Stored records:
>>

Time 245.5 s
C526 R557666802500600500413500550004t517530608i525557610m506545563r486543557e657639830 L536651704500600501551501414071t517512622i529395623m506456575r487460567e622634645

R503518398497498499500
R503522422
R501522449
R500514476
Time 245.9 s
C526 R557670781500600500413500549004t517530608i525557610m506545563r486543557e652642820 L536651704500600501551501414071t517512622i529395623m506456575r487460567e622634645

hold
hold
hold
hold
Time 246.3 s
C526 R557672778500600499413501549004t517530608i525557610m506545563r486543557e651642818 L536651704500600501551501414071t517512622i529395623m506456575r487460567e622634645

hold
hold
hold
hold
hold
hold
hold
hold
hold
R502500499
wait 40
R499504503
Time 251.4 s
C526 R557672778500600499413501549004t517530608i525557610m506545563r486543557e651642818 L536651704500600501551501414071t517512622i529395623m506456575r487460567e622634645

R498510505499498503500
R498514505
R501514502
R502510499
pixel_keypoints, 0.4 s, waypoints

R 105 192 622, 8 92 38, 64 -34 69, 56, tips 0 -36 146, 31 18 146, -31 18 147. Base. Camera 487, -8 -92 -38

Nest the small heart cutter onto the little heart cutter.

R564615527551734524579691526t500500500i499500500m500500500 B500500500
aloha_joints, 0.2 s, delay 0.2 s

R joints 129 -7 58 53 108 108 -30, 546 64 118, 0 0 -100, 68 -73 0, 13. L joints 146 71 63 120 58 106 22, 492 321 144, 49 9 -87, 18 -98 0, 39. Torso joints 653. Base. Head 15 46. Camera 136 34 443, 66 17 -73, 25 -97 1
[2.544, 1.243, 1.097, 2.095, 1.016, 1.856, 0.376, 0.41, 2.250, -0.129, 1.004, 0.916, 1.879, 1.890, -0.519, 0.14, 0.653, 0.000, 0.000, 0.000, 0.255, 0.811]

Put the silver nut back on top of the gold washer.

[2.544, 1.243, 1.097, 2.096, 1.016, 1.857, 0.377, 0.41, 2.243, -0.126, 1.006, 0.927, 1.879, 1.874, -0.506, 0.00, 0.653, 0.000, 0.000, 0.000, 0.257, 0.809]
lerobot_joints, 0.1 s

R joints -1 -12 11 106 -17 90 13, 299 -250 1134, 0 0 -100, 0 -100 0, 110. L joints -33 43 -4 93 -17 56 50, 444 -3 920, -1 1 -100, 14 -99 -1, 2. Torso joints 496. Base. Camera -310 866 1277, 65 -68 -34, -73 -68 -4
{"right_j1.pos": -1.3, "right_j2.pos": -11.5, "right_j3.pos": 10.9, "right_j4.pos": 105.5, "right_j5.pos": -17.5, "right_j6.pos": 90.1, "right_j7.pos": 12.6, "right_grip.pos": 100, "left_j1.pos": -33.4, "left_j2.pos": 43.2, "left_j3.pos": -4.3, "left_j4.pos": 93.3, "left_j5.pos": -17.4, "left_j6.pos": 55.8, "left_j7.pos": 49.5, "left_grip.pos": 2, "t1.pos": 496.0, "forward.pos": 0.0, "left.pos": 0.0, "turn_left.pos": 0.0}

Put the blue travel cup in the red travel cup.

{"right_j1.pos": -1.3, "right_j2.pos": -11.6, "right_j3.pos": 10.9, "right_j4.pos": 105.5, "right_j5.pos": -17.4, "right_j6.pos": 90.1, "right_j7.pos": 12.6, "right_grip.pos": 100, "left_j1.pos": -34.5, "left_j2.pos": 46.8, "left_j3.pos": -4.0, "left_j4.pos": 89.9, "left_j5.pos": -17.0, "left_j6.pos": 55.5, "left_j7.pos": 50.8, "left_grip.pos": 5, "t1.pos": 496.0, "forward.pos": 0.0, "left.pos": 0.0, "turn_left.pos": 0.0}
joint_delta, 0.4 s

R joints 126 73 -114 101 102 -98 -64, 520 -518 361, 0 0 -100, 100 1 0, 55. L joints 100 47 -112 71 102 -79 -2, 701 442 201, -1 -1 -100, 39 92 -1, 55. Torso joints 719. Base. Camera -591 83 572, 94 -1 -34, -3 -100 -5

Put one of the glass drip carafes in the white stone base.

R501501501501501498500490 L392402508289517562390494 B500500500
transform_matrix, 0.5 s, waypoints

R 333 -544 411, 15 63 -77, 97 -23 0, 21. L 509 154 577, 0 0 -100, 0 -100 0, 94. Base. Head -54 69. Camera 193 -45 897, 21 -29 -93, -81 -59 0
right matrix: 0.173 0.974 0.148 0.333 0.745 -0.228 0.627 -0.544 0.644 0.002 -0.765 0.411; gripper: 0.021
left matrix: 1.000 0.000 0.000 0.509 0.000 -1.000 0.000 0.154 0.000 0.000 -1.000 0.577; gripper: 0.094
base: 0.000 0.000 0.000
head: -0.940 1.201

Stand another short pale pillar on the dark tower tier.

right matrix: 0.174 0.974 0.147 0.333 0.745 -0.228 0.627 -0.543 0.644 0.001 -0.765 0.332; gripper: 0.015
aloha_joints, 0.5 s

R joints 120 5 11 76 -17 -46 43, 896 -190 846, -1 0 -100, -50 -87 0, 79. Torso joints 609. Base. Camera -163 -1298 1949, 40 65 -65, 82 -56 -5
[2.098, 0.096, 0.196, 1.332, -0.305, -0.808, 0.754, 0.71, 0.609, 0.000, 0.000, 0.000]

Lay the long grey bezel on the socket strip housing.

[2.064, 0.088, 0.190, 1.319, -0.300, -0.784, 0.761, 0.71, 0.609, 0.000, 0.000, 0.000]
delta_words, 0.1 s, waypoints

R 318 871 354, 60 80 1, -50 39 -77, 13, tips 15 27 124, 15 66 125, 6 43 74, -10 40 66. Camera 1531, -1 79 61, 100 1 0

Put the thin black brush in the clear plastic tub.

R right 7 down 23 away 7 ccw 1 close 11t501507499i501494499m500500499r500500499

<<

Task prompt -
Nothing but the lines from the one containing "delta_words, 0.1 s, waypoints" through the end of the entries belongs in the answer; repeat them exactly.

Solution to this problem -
delta_words, 0.1 s, waypoints

R 318 871 354, 60 80 1, -50 39 -77, 13, tips 15 27 124, 15 66 125, 6 43 74, -10 40 66. Camera 1531, -1 79 61, 100 1 0

Put the thin black brush in the clear plastic tub.

R right 7 down 23 away 7 ccw 1 close 11t501507499i501494499m500500499r500500499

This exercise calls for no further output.